Mr. and Mrs. Bunny, Detectives Extraordinaire, by Mrs. Bunny (Translated from the Rabbit by Polly Horvath)

Source of book: Audiobook from the library

This is another installment in the series of “books my kids have read and wanted me to hear.”

We listen to audiobooks on our vacations, to help pass the time and keep me awake. In this case, the book was selected by my eldest daughter. However, it appears that both of my older daughters have read it, and knew all the jokes already. Okay, except for a few ones that dear old dad was elderly enough to get. 



The book is entitled, Mr. and Mrs. Bunny, Detectives Extraordinaire, by Mrs. Bunny. Translated from the Rabbit by Polly Horvath. The title is indeed a bit in on the joke, so to speak, but the book appears to have been, um, edited a bit by the said Mrs. Horvath, as it is far too unbiased to have been truly Mrs. Rabbit’s original. However, at least Mrs. Rabbit would have been better than Mr. Rabbit, who, it appears, picked the title over Mrs. Rabbit’s preference of Madeline and the Detectives.

So, Madeline, a young girl with impossibly hippy parents, is really the only adult in the family. She supports them, despite their best attempts to squander her income on Luminaria decorations. She wants nothing more than to get white shoes so she can attend her graduation (6th grade, I think?) where none other than Prince Charles will be presenting the awards. (This is set in Vancouver, Canada, so he is technically prince there too.)

However, a few days before, her parents are mysteriously kidnapped, and she has to find them before time runs out.

At this point, things start to get seriously surreal. The kidnappers turn out to be foxes, and not the figurative sort. They need Madeline's parents because they can lead the foxes to Madeline's uncle, who is a code cracker for the secret service, and without the ability to read code, they can’t decode their heirloom recipes, and without the recipes, they can’t open their new factory for making canned rabbit products and by-products. (What’s a by-product? is one of the recurring jokes…)

But, unfortunately, or perhaps fortunately, Madeline’s parents are so out there that they are pretty much stoned even without chemical help, and they can’t recall an address to save their lives. (Literally.) It is only Madeline who can tell them, so she has to find a way to locate and rescue her parents before it is too late.

Oh, and the uncle is sick, and falls into a coma (in a rather darkly hilarious manner). So he is no help.

Enter Mr. and Mrs. Rabbit, recently moved into town from the mountains, and in search of a new hobby to fill the time left by the kids leaving the nest. So, they decide to become detectives, if for no other reason than that it requires them to buy fedoras.

Naturally, they are completely hopeless, and more hinderance to poor Madeline than a help.

And then, there is the fun of trying to enlist the services of a marmot. Suffice it to say that marmots do not come off well in this story.

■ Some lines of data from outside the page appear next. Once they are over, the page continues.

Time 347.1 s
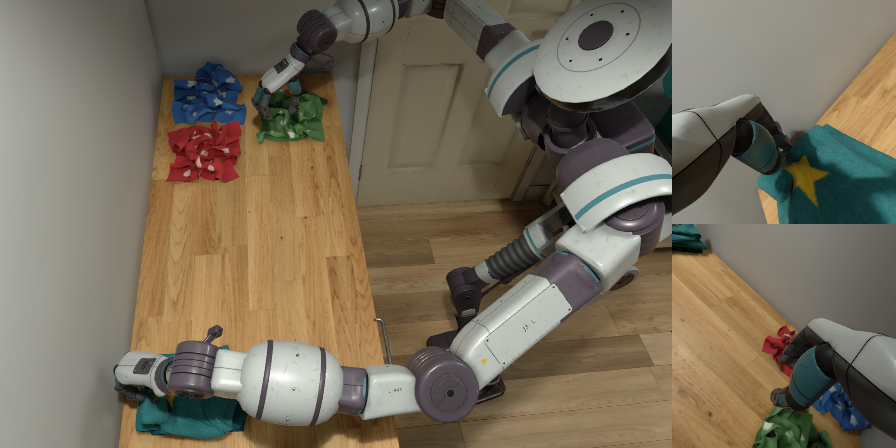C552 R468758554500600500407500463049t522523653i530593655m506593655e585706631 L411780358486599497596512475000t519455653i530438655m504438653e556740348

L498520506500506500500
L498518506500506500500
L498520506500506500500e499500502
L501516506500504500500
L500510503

Fluffy of brain, and incapable of focus, they seem to care primarily about obtaining garlic bread from The Old Spaghetti Factory.

As you can tell, this has gotten pretty ludicrous, but the suspension of disbelief is crucial to many a story.

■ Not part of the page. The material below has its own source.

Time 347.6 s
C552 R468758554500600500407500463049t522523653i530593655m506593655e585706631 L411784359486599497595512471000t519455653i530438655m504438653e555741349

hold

This is a modern book, and, as such, peppered with modern cultural references, from carbon footprints to google. But they are all thrown together in a bizarre mix that seems of our time but no recognizable time at all. I haven’t seen the print version, but if the cover is any indication, the illustrations are very retro, a bit of a sly twist on the modern style.

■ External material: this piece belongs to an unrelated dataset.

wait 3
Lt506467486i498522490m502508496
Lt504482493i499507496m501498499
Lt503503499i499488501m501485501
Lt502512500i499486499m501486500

I’ll admit, at first, I wasn’t sure what to make of the book. It starts of with all human characters, and it seemed to be mostly poking fun at the worst of hippydom. And then, when the animals appeared, it went down the rabbit hole, so to speak. By the middle, though, I found myself drawn into the story, and snickering a bit at the jokes - even the ones my kids didn’t get. (I think I need to show them some gangster movies.)

By all means, don’t read this book expecting old fashioned innocence and wide-eyed sincerity. It has that modernist winking quality about it, but a warm heart too. Even with a bizarre family, Madeline retains her loyalty and her compassion, while Mr. and Mrs. Bunny strike a blow against busybodies and tribalists everywhere, and come out triumphant in their own way.

Note on Marmots:

Lest anyone get the wrong impression about marmots from this book, they are hardly the simpering scatterbrains of the animal world. A squirrel is to a marmot as a punter is to an offensive lineman.

In addition to their imposing size, marmots are known to be a risk for chewing through wires, belts, and hoses on cars. (True story. They have warnings up at Mineral King in Sequoia National Park, and a friend remembers having a car “vandalized” when she was a kid.) 


2 comments:

  1. Thanks for this review. I needed some _very_ light reading and I enjoyed this book. My favorite scene was when the Bunny Council goes to Starbucks (implied). I checked out the sequel, but returned it half-way: the jokes were strained and not really funny, I thought.
    Do you and your children know the Freddy the Pig books? http://en.wikipedia.org/wiki/Freddy_the_Pig My child's first one was Freddy the Detective, when he was in his Sherlock Holmes phase, and he went on to read all 26 and listen to all the audio books available. They truly are timeless. After the 2000 election, all the charges and counter-charges were perfectly understandable to a 10-year-old because they had all happened in Freddy the Politician. The Cold War was described in child-accessible terms in Freddy and the Flying Saucer Plans, women's equal rights in Freddy and the Perilous Adventure, etc., etc.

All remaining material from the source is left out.